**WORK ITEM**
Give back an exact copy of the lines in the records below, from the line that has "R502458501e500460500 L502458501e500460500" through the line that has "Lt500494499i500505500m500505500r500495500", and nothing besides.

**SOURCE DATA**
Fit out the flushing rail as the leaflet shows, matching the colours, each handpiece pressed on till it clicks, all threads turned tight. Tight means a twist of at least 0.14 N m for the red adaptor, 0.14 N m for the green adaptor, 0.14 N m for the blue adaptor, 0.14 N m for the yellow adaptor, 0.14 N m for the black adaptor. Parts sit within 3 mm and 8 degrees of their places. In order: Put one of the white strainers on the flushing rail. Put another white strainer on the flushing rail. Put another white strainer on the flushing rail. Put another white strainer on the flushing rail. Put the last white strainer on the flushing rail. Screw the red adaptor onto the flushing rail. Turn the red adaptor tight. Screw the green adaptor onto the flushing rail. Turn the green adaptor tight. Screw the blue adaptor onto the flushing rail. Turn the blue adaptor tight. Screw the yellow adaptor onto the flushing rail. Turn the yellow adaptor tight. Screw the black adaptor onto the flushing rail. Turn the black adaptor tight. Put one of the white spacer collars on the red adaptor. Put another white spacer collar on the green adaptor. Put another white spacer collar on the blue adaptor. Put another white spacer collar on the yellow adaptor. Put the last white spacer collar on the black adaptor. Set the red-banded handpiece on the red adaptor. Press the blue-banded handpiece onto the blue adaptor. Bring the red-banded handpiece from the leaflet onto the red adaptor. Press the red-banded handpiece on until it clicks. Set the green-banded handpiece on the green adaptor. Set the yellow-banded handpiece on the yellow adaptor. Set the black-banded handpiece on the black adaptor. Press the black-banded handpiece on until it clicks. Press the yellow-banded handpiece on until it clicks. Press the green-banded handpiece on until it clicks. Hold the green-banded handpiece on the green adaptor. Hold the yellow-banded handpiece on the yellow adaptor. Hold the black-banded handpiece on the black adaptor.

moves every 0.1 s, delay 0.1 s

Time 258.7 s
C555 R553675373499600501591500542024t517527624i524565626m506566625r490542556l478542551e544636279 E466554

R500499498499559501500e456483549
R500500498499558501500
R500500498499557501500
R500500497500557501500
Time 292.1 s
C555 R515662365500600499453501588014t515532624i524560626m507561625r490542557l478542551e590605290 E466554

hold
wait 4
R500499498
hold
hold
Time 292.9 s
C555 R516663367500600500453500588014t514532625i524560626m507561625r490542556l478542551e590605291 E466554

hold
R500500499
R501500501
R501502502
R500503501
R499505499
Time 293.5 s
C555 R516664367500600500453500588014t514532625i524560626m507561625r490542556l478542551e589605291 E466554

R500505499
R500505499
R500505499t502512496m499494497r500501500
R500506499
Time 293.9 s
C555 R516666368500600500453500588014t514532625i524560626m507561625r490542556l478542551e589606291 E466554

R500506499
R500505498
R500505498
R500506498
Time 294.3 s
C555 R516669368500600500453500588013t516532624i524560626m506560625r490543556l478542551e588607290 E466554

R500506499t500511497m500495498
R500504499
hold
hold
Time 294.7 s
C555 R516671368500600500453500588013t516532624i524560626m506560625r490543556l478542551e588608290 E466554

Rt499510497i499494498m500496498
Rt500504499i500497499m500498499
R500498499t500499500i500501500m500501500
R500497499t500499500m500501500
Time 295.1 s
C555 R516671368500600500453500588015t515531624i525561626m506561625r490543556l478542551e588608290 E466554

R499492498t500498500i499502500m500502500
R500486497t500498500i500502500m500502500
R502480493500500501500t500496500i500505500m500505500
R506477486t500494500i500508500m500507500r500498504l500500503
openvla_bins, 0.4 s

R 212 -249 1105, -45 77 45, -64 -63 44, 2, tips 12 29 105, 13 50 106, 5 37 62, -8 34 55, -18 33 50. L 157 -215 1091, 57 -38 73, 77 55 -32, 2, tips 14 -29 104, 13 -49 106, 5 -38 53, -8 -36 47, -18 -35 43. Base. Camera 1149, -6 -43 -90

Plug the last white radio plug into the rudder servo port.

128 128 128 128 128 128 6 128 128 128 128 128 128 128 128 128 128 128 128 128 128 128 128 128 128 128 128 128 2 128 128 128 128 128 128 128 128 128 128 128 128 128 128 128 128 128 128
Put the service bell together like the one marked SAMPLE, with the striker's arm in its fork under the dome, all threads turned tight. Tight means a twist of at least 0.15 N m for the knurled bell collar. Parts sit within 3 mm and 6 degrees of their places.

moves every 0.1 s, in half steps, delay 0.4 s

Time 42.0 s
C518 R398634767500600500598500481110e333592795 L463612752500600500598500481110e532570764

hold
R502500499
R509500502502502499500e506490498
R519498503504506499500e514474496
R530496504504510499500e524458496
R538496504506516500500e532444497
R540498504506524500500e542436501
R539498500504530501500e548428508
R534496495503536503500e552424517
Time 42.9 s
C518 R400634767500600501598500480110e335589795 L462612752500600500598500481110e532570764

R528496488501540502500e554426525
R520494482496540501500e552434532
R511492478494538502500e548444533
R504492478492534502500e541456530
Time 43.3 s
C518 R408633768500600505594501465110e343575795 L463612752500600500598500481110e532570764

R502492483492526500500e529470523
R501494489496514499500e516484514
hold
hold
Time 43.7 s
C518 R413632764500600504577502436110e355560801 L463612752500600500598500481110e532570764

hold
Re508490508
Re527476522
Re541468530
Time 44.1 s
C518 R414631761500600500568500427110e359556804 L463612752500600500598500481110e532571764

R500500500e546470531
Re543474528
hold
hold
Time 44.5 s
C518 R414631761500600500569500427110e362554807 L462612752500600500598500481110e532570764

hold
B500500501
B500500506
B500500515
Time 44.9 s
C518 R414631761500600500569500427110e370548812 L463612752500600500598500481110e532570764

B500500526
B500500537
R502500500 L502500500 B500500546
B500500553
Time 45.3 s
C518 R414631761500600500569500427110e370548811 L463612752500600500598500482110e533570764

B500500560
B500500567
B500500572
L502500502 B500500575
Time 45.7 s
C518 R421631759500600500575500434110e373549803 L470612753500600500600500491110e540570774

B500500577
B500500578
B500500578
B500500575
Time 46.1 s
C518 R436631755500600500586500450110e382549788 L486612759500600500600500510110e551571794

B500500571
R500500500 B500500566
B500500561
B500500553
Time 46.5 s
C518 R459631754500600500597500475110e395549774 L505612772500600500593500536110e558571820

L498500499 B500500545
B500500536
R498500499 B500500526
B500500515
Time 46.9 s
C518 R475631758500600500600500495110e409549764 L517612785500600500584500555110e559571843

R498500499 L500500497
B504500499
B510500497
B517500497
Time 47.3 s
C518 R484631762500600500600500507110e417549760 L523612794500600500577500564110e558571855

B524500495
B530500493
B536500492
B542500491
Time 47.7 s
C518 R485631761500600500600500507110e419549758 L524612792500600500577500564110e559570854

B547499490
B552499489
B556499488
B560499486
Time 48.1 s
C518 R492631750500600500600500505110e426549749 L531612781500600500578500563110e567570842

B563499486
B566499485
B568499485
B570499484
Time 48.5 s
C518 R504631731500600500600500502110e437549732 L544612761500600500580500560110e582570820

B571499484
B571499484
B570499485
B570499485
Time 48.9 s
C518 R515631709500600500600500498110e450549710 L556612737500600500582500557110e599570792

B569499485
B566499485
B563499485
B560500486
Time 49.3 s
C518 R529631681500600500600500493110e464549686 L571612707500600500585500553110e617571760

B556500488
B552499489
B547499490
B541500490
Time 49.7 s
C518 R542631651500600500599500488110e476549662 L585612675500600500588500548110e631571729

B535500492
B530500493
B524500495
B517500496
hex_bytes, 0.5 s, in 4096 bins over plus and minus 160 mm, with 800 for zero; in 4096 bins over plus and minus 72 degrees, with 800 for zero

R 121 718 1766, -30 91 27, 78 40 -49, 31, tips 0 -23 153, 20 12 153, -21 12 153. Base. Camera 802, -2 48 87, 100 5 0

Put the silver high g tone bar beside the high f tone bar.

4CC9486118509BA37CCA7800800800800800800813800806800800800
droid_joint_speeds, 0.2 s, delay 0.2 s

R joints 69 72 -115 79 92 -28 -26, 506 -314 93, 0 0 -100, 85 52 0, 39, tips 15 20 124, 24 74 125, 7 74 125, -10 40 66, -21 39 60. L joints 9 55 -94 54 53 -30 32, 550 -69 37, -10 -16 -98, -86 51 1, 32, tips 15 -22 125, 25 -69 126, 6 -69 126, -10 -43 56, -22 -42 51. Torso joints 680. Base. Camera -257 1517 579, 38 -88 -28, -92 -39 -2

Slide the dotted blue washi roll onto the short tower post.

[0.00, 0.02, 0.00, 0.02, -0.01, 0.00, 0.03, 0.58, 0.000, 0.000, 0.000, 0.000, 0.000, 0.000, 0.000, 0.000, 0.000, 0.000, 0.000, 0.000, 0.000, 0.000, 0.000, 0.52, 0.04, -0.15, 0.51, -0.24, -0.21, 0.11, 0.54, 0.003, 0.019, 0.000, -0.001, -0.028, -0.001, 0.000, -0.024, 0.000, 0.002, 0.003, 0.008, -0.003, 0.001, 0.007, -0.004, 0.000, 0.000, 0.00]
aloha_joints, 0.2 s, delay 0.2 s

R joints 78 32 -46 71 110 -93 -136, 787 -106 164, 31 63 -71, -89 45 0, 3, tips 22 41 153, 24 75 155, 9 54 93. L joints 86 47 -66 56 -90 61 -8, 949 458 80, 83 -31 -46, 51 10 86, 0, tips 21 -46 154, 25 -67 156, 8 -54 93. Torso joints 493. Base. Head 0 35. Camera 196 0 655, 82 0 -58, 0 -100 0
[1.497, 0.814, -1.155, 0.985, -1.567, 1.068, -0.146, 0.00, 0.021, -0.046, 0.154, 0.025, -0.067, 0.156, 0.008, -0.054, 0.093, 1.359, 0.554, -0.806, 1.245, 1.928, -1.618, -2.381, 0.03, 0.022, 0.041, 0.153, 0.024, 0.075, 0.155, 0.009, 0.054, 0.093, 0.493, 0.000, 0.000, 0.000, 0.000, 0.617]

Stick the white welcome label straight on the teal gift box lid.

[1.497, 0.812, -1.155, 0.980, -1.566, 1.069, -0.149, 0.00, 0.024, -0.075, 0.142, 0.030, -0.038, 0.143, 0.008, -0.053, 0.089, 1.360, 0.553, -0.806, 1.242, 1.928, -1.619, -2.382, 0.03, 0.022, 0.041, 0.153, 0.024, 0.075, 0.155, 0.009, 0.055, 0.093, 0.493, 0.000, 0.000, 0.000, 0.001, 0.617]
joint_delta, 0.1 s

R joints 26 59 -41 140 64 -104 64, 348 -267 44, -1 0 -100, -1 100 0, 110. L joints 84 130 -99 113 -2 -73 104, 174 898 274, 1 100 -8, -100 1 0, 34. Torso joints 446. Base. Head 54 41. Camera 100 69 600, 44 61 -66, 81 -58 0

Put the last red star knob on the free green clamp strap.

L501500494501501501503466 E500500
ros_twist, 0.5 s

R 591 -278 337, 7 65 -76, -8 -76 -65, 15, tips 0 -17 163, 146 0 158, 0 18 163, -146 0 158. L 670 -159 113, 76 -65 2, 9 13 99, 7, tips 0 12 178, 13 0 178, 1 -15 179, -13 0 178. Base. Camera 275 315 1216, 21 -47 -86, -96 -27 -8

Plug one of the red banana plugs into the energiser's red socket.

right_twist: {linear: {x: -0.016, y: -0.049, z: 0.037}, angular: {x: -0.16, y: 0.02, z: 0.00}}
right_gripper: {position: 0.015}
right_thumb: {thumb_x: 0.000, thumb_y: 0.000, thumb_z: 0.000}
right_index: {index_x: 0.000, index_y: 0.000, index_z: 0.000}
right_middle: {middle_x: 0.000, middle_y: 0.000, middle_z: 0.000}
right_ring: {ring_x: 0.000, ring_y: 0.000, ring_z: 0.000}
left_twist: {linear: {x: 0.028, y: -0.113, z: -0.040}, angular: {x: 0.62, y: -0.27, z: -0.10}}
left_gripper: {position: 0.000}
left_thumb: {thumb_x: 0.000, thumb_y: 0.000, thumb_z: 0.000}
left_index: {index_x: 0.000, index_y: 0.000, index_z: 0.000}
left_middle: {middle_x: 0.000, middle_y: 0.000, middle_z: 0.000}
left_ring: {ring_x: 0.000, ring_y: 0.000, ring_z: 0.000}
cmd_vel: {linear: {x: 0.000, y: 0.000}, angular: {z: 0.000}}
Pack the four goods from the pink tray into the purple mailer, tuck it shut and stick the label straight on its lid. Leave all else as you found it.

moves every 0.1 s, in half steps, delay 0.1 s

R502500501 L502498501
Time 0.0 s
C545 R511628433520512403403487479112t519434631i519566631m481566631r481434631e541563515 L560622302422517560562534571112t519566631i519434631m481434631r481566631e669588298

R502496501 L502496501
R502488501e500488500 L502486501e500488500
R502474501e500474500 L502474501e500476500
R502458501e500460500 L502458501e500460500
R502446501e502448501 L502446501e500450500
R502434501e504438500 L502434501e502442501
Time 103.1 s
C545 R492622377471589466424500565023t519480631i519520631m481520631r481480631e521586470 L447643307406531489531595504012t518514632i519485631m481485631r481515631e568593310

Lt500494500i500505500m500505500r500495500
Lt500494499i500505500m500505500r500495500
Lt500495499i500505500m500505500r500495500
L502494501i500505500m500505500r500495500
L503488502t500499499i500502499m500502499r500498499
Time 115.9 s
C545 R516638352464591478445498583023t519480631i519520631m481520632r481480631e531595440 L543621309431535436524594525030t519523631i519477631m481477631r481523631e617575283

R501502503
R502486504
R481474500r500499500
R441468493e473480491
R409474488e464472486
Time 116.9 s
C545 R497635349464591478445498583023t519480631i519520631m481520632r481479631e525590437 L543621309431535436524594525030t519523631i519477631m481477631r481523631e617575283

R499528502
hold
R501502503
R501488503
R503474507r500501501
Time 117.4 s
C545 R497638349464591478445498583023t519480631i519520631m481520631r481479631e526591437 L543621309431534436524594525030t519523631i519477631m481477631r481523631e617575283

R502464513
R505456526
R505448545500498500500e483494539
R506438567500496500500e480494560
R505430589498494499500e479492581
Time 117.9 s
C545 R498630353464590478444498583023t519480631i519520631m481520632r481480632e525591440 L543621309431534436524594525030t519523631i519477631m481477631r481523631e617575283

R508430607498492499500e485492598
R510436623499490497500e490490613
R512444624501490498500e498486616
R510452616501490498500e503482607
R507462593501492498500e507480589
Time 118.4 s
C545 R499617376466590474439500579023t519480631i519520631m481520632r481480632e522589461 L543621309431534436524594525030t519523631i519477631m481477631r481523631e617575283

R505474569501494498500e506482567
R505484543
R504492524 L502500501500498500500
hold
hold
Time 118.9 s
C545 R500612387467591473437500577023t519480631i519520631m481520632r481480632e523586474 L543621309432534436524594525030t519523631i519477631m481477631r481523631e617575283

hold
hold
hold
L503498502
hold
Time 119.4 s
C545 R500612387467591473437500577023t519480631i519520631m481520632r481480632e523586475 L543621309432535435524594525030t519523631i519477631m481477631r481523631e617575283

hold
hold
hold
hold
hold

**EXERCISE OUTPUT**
R502458501e500460500 L502458501e500460500
R502446501e502448501 L502446501e500450500
R502434501e504438500 L502434501e502442501
Time 103.1 s
C545 R492622377471589466424500565023t519480631i519520631m481520631r481480631e521586470 L447643307406531489531595504012t518514632i519485631m481485631r481515631e568593310

Lt500494500i500505500m500505500r500495500
Lt500494499i500505500m500505500r500495500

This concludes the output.